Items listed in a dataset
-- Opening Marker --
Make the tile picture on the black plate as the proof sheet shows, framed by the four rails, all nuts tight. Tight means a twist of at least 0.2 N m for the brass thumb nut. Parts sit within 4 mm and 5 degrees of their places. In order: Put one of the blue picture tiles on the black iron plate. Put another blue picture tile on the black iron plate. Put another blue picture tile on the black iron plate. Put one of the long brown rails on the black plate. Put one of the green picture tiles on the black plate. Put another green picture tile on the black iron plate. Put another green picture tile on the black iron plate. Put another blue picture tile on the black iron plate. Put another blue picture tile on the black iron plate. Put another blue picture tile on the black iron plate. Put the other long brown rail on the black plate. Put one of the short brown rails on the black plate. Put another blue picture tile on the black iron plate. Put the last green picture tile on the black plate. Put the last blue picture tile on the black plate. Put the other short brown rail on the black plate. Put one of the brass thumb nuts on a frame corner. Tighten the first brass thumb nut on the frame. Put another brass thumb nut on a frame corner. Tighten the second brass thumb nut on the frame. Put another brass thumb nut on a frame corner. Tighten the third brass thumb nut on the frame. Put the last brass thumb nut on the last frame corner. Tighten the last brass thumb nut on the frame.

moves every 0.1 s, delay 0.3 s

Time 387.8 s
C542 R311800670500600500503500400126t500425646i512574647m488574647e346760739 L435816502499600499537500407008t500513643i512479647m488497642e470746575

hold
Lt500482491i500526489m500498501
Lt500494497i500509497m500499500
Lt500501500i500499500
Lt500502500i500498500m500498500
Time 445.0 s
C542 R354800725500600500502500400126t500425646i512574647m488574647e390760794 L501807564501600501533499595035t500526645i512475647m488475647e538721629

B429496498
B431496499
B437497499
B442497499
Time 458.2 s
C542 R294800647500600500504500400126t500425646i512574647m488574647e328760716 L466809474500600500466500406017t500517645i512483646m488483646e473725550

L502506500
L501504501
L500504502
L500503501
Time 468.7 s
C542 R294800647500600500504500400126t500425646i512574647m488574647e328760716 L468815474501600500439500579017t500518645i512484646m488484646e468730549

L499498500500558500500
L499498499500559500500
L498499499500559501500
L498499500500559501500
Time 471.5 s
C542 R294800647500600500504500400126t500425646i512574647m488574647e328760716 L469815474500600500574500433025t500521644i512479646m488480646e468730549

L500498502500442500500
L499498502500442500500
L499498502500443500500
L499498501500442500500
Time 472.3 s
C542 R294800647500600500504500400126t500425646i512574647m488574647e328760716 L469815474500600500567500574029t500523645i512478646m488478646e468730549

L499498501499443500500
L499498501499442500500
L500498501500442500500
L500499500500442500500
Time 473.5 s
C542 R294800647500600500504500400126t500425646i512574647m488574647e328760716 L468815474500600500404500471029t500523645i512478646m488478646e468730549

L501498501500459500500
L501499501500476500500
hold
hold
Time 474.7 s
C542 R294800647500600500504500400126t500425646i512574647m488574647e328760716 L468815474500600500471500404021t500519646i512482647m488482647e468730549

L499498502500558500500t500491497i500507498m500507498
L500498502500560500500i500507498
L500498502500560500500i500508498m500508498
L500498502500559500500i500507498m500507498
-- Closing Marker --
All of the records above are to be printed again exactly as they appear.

Make the tile picture on the black plate as the proof sheet shows, framed by the four rails, all nuts tight. Tight means a twist of at least 0.2 N m for the brass thumb nut. Parts sit within 4 mm and 5 degrees of their places. In order: Put one of the blue picture tiles on the black iron plate. Put another blue picture tile on the black iron plate. Put another blue picture tile on the black iron plate. Put one of the long brown rails on the black plate. Put one of the green picture tiles on the black plate. Put another green picture tile on the black iron plate. Put another green picture tile on the black iron plate. Put another blue picture tile on the black iron plate. Put another blue picture tile on the black iron plate. Put another blue picture tile on the black iron plate. Put the other long brown rail on the black plate. Put one of the short brown rails on the black plate. Put another blue picture tile on the black iron plate. Put the last green picture tile on the black plate. Put the last blue picture tile on the black plate. Put the other short brown rail on the black plate. Put one of the brass thumb nuts on a frame corner. Tighten the first brass thumb nut on the frame. Put another brass thumb nut on a frame corner. Tighten the second brass thumb nut on the frame. Put another brass thumb nut on a frame corner. Tighten the third brass thumb nut on the frame. Put the last brass thumb nut on the last frame corner. Tighten the last brass thumb nut on the frame.

moves every 0.1 s, delay 0.3 s

Time 387.8 s
C542 R311800670500600500503500400126t500425646i512574647m488574647e346760739 L435816502499600499537500407008t500513643i512479647m488497642e470746575

hold
Lt500482491i500526489m500498501
Lt500494497i500509497m500499500
Lt500501500i500499500
Lt500502500i500498500m500498500
Time 445.0 s
C542 R354800725500600500502500400126t500425646i512574647m488574647e390760794 L501807564501600501533499595035t500526645i512475647m488475647e538721629

B429496498
B431496499
B437497499
B442497499
Time 458.2 s
C542 R294800647500600500504500400126t500425646i512574647m488574647e328760716 L466809474500600500466500406017t500517645i512483646m488483646e473725550

L502506500
L501504501
L500504502
L500503501
Time 468.7 s
C542 R294800647500600500504500400126t500425646i512574647m488574647e328760716 L468815474501600500439500579017t500518645i512484646m488484646e468730549

L499498500500558500500
L499498499500559500500
L498499499500559501500
L498499500500559501500
Time 471.5 s
C542 R294800647500600500504500400126t500425646i512574647m488574647e328760716 L469815474500600500574500433025t500521644i512479646m488480646e468730549

L500498502500442500500
L499498502500442500500
L499498502500443500500
L499498501500442500500
Time 472.3 s
C542 R294800647500600500504500400126t500425646i512574647m488574647e328760716 L469815474500600500567500574029t500523645i512478646m488478646e468730549

L499498501499443500500
L499498501499442500500
L500498501500442500500
L500499500500442500500
Time 473.5 s
C542 R294800647500600500504500400126t500425646i512574647m488574647e328760716 L468815474500600500404500471029t500523645i512478646m488478646e468730549

L501498501500459500500
L501499501500476500500
hold
hold
Time 474.7 s
C542 R294800647500600500504500400126t500425646i512574647m488574647e328760716 L468815474500600500471500404021t500519646i512482647m488482647e468730549

L499498502500558500500t500491497i500507498m500507498
L500498502500560500500i500507498
L500498502500560500500i500508498m500508498
L500498502500559500500i500507498m500507498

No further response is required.